The task of building an LRV was clearly tough. With costs spiralling and the near disastrous Apollo 13 mission in the headlines, people were questioning whether NASA’s programs were worth the cost. However, that didn’t stop Sam Romano at GM, who was determined that it could be done.
Romano was informed of a small triangular compartment under the landing module that wasn’t used for anything, but to fit a car in there was something of a ‘square peg, round hole’ situation. Romano put his best engineer, Ferenc Pavlics, on the job. A few weeks later Pavlics had built an ingenious model that fit into the space, without the need to be disassembled. A unique spring-loaded mechanism allowed the car to be deployed from the impossibly tight space.
Marching into Dr Von Braun’s office, the pair demonstrated the LRV model that utilised a G.I. Joe figurine in place of an astronaut. Von Braun was fascinated by the remote control toy that was trundling around his feet. Elated that his vision of driving on the Moon would actually become a reality, Braun exclaimed ‘we must do this!’
After some more development with Nasa and Boeing (who would build the rover), the LRV was born. Powered by a pair of batteries giving it a range of 57 miles, it might appear simple, but this ‘Moon Buggy’ was complex in design. Engineers created a lightweight wax-based system that regulated battery temperature, rugged suspension, and rear wheel steering for the best manoeuvrability. Even the tyres were extremely specialised, being made from wire to prevent degradation in extreme heat or cold and to capture dirt between the gaps, to increase friction with the Moon’s surface.

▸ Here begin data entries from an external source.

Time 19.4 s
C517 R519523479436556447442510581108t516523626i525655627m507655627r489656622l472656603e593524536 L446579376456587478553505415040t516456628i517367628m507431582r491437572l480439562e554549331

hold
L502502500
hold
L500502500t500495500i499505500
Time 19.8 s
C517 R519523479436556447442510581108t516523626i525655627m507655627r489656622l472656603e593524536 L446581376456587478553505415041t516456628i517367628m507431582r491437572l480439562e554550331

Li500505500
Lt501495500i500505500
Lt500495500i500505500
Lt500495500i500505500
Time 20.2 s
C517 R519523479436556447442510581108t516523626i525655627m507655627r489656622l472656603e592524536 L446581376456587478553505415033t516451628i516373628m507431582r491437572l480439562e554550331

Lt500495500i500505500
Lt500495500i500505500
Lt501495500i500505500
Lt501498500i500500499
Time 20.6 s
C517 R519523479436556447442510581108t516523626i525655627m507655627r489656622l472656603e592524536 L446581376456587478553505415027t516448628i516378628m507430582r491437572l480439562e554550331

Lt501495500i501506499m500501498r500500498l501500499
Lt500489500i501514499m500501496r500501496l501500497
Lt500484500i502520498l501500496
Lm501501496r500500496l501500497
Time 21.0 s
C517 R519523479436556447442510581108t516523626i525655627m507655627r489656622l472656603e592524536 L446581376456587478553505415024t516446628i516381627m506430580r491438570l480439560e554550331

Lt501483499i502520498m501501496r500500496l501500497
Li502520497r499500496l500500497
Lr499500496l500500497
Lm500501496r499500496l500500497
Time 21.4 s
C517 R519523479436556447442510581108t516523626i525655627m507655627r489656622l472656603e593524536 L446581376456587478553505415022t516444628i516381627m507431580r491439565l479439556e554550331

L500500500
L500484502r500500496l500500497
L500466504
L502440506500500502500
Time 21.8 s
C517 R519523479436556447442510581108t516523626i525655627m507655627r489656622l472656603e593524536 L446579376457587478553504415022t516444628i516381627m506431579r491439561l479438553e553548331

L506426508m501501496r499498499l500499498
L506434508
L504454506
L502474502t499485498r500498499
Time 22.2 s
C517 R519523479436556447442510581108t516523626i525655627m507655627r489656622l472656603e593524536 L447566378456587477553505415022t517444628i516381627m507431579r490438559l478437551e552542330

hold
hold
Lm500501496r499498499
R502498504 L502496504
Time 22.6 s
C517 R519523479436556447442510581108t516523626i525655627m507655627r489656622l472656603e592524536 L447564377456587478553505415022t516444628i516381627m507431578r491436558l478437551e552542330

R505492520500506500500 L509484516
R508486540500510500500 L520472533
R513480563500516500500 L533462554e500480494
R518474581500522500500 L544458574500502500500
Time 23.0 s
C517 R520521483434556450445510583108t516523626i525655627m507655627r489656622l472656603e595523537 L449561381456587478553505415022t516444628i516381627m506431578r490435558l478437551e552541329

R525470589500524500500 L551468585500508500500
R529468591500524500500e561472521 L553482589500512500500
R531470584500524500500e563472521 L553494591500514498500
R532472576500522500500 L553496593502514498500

Extensive work was done to simulate how the car would behave in reduced gravity and how the astronauts should deal with driving it. Eventually, the first LRV was ready for Apollo 15.
Deployed and touching the surface for the first time, a car had arrived on the Moon. However, it became apparent that the front steering mechanism had broken during the violent ascent from Earth on the Saturn V rocket. Mercifully, the rear-wheel steering was still functional and served as an effective redundancy. David Scott and Jim Irwin became the first people to drive a vehicle beyond Earth. The LRV proved invaluable to the astronauts as they traversed the Moon far faster than before. Capable of carrying samples and feeding back live video to Earth, two more rovers became a staple of Apollo 16 and 17.
After the cancellation of the Apollo program, man never returned to the Moon, leaving three low-mileage LRVs 238,900 miles from home. It has been speculated that if Apollo 15’s vehicle could ever be recovered, it might become the most valuable car back here on Earth. It might even be worth enough for NASA to break even on the $38 million spent on its development!
The Lunar Roving Vehicle is not only one of automotive’s greatest achievements, but also represents a landmark in human history.